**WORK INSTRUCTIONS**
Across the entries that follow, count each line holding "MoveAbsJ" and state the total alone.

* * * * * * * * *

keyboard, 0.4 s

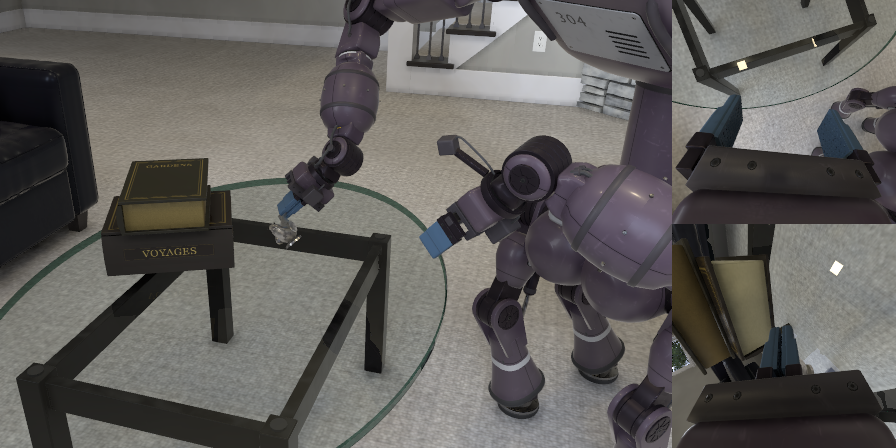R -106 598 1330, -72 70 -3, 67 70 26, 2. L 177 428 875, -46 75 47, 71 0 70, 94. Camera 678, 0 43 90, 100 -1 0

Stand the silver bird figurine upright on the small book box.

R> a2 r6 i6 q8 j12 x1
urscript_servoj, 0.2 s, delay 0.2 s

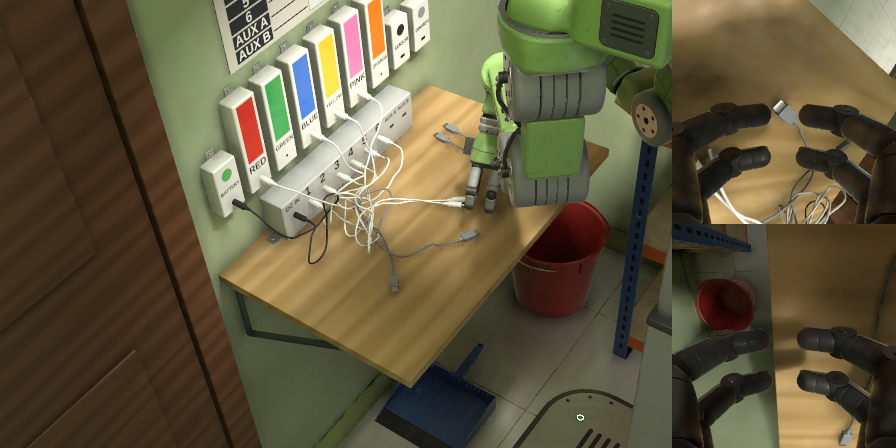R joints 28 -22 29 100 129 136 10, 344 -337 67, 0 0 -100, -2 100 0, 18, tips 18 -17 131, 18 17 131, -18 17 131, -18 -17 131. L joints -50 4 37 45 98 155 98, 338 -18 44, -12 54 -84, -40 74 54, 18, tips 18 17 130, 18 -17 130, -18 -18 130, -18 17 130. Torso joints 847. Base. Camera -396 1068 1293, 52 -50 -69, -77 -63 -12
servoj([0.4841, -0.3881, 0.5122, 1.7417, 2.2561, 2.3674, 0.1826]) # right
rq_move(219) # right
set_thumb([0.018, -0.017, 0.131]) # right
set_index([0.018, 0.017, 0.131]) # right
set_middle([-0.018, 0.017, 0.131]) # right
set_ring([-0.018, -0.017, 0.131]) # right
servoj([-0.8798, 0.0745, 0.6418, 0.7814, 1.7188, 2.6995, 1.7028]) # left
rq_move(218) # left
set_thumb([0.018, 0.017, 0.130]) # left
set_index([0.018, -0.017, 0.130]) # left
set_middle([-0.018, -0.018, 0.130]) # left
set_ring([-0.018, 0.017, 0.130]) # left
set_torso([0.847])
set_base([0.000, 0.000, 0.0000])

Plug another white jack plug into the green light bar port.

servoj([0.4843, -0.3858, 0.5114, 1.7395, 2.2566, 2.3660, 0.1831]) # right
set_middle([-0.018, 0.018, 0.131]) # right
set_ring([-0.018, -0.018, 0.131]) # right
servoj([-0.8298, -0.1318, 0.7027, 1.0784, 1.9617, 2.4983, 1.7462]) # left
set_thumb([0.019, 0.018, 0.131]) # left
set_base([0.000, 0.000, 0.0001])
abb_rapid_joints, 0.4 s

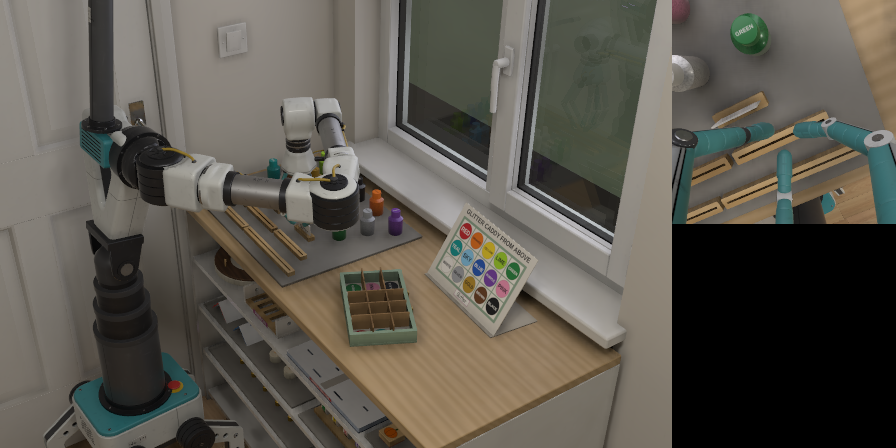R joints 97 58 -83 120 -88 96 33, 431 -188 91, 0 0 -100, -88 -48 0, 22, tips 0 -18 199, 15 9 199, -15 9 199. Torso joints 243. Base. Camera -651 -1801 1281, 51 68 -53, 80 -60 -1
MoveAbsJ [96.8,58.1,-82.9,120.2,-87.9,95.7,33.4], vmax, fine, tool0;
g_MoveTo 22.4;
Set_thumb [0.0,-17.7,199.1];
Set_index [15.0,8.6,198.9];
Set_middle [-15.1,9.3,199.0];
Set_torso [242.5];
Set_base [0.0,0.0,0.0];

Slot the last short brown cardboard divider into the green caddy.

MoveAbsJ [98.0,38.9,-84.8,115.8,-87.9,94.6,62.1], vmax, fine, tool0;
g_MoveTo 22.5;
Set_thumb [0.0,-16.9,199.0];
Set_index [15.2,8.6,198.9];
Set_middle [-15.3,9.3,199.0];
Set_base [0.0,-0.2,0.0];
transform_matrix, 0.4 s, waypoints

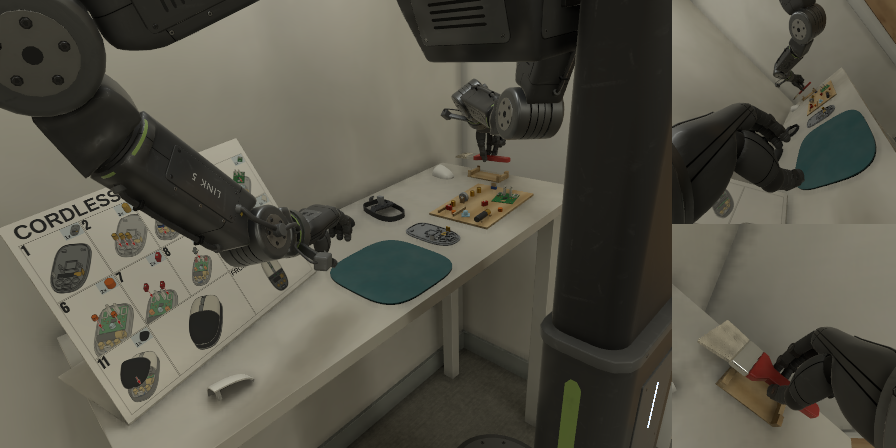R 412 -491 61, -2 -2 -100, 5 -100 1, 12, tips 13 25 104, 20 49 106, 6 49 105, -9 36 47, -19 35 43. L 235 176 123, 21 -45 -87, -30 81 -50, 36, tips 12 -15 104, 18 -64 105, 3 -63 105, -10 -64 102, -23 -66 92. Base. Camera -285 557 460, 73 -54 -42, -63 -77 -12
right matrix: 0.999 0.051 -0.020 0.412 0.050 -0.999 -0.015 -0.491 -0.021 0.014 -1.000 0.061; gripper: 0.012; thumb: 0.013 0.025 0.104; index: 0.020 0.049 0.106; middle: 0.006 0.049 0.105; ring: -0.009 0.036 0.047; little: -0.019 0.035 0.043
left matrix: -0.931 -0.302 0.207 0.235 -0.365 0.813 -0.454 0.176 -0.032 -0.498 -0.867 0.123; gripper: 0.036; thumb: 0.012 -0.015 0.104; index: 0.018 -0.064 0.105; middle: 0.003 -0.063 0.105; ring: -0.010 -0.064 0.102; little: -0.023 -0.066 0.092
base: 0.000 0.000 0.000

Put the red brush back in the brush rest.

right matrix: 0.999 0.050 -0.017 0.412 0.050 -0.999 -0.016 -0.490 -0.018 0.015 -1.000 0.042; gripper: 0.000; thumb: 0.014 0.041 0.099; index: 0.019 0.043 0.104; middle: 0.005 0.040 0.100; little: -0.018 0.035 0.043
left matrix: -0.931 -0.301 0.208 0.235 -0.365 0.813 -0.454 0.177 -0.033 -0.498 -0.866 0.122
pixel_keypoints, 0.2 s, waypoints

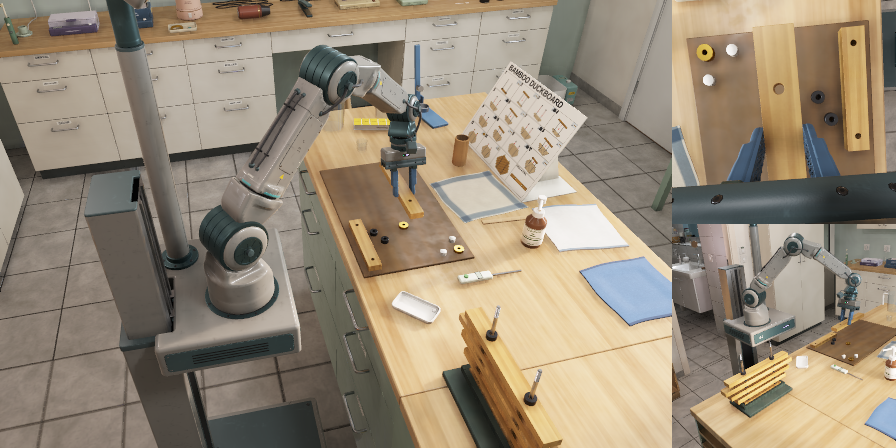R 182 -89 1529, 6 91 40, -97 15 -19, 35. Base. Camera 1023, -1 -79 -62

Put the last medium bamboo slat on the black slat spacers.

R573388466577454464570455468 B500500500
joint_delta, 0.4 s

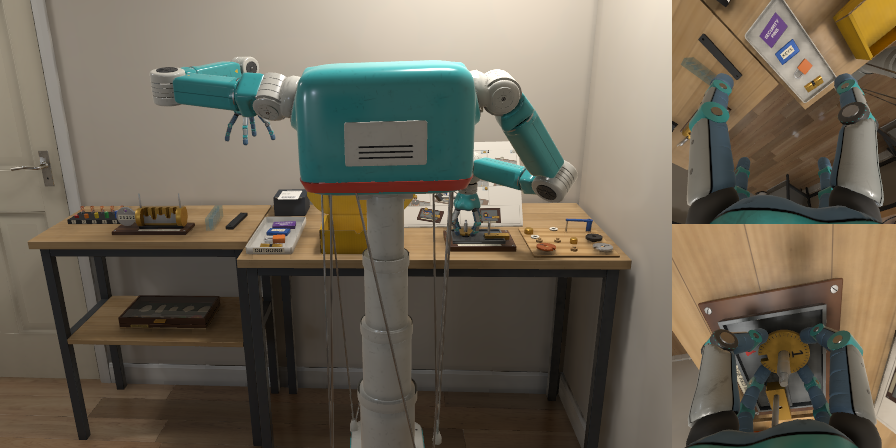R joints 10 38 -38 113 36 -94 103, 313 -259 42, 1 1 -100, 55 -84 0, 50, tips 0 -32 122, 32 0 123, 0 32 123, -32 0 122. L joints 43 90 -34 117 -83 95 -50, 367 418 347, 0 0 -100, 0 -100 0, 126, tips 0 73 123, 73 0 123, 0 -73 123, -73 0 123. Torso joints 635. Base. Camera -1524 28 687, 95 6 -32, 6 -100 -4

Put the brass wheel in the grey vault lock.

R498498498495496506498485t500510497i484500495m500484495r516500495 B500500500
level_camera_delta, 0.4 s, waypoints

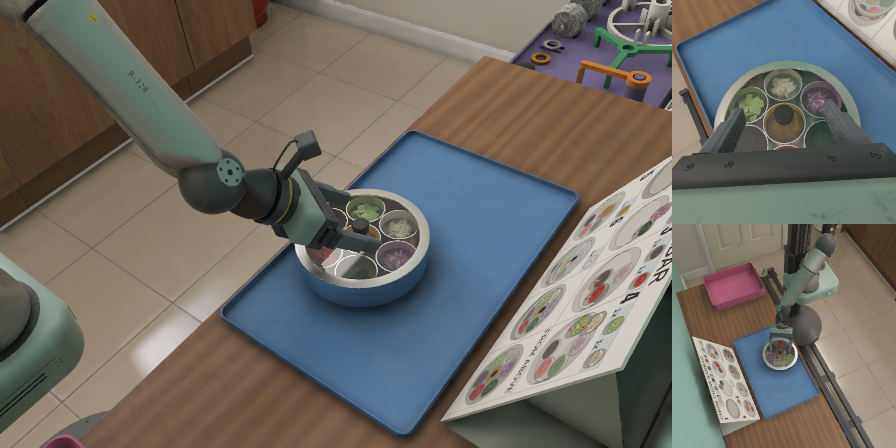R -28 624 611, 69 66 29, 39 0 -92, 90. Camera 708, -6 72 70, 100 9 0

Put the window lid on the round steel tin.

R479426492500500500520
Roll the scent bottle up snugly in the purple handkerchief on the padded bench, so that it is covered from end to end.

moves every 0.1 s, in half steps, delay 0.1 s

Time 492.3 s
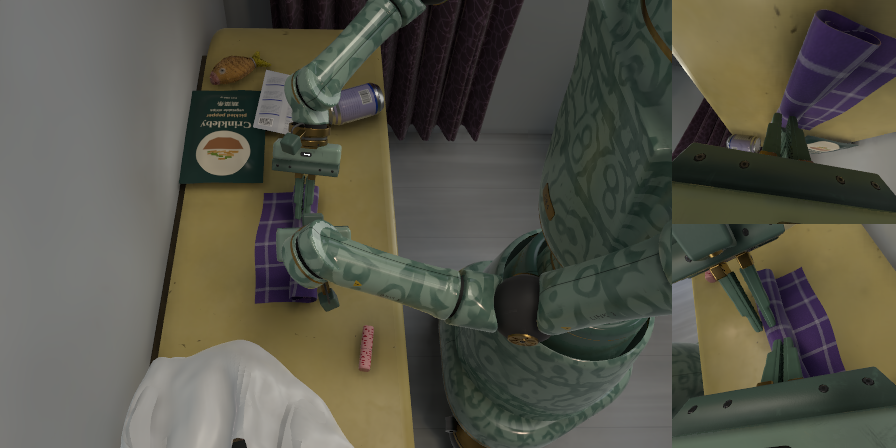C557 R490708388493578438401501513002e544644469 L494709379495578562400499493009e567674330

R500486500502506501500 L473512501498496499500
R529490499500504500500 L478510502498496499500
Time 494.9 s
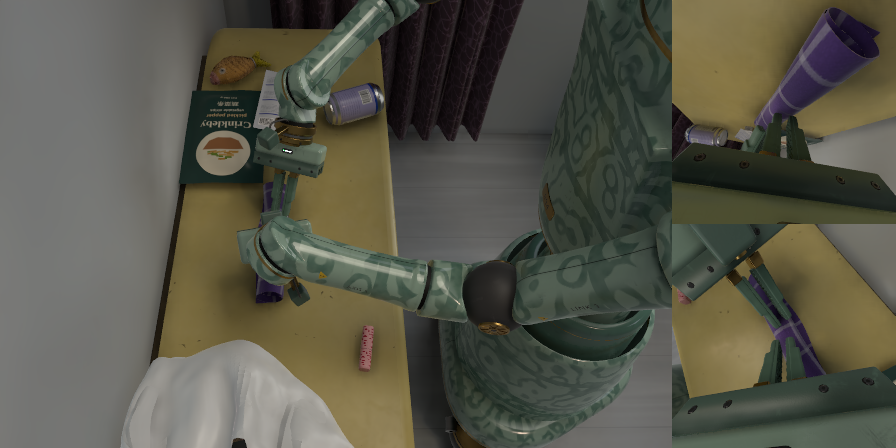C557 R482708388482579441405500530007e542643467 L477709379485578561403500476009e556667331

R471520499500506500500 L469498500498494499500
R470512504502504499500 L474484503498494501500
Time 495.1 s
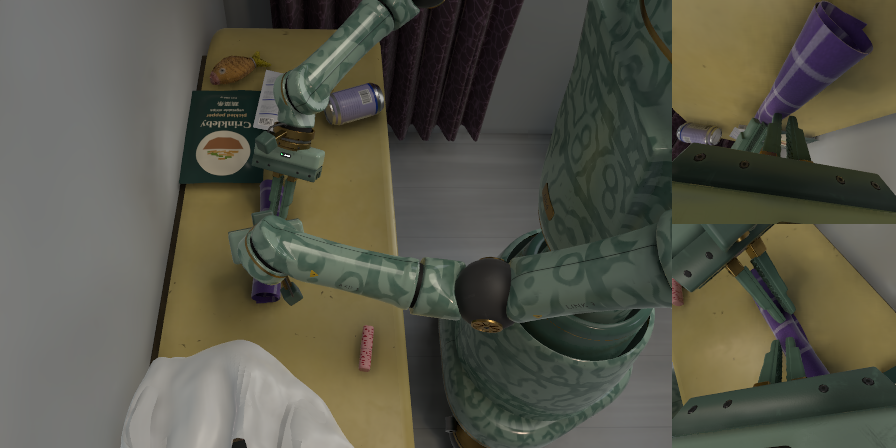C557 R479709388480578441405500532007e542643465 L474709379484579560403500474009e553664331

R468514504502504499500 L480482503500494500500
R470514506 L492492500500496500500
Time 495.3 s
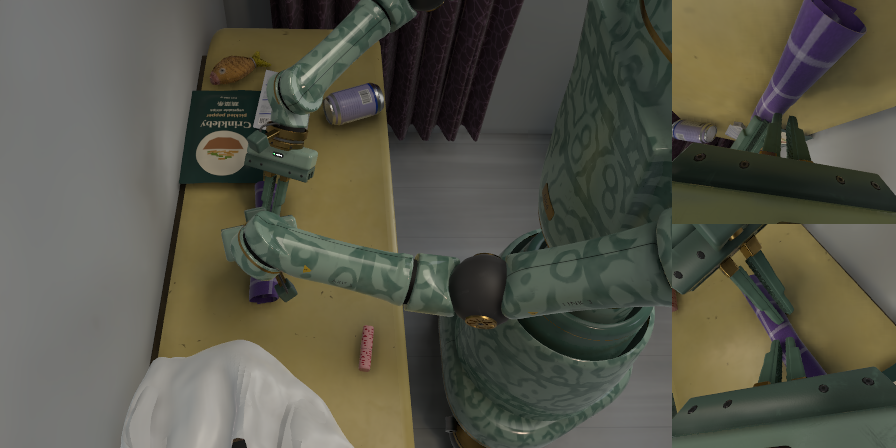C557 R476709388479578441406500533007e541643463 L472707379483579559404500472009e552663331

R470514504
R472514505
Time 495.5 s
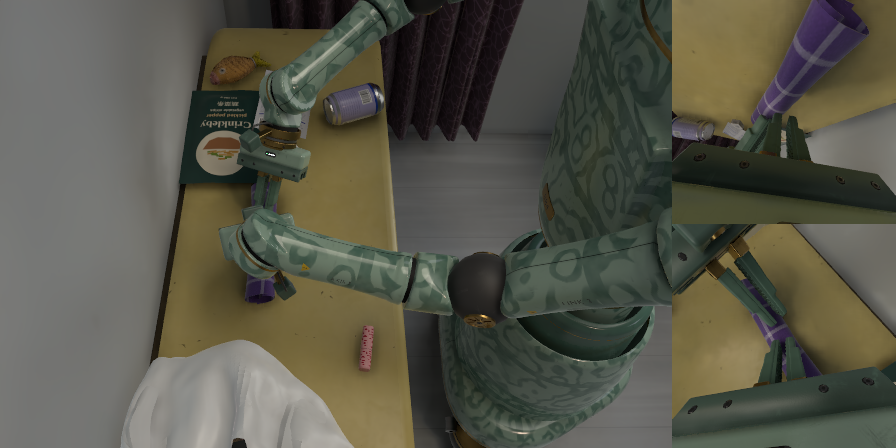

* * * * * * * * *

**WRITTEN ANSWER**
2